As warrior loves his sword or shield;
For how on thee did I depend
When foes of Life were in the field!  

Those blood spots on thy visage, tell
That thou, thro horrid scenes, hast past.
O, thou hast served me long and well;
And I shall love thee to the Last! [7]  

The conviction of Dr. Snodgrass’s ode may have been in response to the growing research and criticism against the efficacy of bloodletting. In the 1840s and 1850s, debate about the practice reached a peak when Dr. Hughes Bennett noted that rates of mortality from pneumonia decreased in a direct proportion to the decline in bloodletting [8]. Despite this, many physicians continued to use the spring-lancet to therapeutically bleed their patients. For example, Dr. A.P. Dutcher, at one time the President of the Cleveland Academy of Medicine, considered bloodletting to be “the most prompt and effective of all the known agencies that we possess to subdue inflammation” [9, p. 543].

Although the benefit of bloodletting as disease treatment was convincingly challenged in the mid-19th century, some physicians continued the practice for the next one hundred years. Fortunately, the growing acceptance of germ theory, as well as improved knowledge of the immune response, ushered in new aseptic surgical techniques. The reusable spring-lancet was no longer carried in every physician’s pocket, but instead “only found on the shelves of the medical curio cabinet” [10, p. 90].

N0029189 Pinprick device used in blood tests

About the Author:
Catherine Osborn, BA, BS
, is a graduate student in Medical Anthropology at Case Western Reserve University, the Editorial Associate at Culture, Medicine and Psychiatry, as well as a Research Assistant at the Dittrick Museum of Medical History.

References:

[1] Parapia, Liakat Ali. 2008. History of bloodletting by phlebotomy. British Journal of Haematology. 143(4): 490–495.

[2] Kirkup, John. 1995. The History and Evolution of Surgical Instruments. VI. The Surgical Blade: from Finger Nail to Ultrasound. Annals of the Royal College of Surgeons of England, 77(5): 380–388.

[3] Edmonson, James M. 1997. American Surgical Instruments: An Illustrated History of their Manufacture and a Directory of Instrument Makers to 1900. Novato, CA: Norman Publishing.

[4] Davis, Audrey and Toby Appel. 1979. Bloodletting instruments in the National Museum of History and Technology. Smithsonian Studies in History and Technology Washington, DC, (41).
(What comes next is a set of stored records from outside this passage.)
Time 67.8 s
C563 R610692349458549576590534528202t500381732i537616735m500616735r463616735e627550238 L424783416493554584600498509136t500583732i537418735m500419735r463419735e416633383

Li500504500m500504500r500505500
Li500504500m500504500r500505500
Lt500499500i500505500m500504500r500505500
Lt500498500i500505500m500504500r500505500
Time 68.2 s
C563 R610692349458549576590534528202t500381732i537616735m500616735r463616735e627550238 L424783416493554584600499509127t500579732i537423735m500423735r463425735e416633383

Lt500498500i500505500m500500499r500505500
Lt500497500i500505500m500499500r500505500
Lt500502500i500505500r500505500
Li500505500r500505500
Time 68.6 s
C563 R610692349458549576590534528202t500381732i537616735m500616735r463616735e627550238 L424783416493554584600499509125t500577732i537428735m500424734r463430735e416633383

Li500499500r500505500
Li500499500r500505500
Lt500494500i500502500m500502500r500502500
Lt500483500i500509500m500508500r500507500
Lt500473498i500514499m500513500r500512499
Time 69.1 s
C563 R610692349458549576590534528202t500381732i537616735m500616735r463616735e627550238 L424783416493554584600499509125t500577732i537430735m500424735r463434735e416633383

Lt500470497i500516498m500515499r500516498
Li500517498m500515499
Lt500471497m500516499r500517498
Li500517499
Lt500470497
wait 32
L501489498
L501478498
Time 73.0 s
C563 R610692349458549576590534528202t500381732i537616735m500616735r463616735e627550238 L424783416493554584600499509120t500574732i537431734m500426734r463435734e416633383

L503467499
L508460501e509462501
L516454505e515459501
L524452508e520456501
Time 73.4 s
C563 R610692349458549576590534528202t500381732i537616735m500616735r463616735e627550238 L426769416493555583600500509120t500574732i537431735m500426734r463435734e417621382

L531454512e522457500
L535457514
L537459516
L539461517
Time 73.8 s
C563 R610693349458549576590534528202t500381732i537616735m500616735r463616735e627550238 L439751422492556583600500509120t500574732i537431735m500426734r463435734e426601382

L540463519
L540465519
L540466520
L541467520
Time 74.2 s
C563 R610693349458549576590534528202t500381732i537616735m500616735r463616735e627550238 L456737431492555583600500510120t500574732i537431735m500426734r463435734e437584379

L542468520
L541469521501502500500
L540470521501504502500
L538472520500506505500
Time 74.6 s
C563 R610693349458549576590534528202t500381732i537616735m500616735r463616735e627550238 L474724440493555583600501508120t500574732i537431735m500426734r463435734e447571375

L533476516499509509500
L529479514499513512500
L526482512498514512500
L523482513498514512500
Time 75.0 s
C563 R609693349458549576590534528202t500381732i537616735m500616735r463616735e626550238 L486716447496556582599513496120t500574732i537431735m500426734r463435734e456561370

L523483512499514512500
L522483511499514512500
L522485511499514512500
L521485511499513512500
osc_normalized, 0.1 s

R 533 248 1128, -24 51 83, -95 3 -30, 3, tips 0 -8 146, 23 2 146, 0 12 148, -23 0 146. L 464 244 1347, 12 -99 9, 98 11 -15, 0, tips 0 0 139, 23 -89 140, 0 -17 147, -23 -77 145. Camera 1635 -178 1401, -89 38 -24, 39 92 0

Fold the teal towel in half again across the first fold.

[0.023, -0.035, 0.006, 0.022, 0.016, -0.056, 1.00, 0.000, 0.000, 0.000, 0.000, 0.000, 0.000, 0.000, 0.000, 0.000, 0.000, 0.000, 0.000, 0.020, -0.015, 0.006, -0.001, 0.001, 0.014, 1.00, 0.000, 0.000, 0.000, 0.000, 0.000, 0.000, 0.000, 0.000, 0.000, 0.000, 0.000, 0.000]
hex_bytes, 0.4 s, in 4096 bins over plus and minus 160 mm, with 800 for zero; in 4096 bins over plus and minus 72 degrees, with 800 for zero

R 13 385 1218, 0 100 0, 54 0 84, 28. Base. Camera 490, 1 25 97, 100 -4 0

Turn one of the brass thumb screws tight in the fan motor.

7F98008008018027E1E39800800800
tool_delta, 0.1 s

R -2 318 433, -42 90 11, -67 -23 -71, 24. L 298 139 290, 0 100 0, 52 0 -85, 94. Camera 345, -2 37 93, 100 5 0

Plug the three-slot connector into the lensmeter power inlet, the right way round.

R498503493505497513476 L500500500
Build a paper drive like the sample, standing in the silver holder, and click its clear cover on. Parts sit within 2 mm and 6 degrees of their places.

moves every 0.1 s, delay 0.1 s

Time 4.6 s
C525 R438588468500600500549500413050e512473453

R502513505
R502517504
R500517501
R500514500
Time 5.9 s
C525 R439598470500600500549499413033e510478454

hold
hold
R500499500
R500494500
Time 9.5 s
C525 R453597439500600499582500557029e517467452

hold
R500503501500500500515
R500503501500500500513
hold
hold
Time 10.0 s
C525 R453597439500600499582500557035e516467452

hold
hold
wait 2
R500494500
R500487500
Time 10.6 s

[5] Dorsey, John S. 1813. Elements of Surgery: For the Use of Students with Plates, Vol. 2. Philadelphia, PA: Edward Parker.

[6] Atlee, Washington L. 1875. Old Physic and Young Physic: Some of the Changes of the Past Half Century Contrasted and Compared and Their Advantages Estimated: the Annual Address Before the Medical Society of the State of Pennsylvania. Philadelphia, PA: Collins, printer.

[7] Snodgrass, John E. 1841. To my Spring-Lancet. Baltimore Phoenix and Budget. 1(April): 33.

[8] Thomas, D. P. 2014. The demise of bloodletting. Journal of the Royal College of Physicians Edinburgh, 44:72–77.

[9] Dutcher, Addison P. 1857. Remarks on epidemic dysentery. Cincinnati Medical Observer. 1(December):535–544.

[10] Stern, Heinrich. 1915. Theory and Practice of Bloodletting. New York, NY: Rebman Company.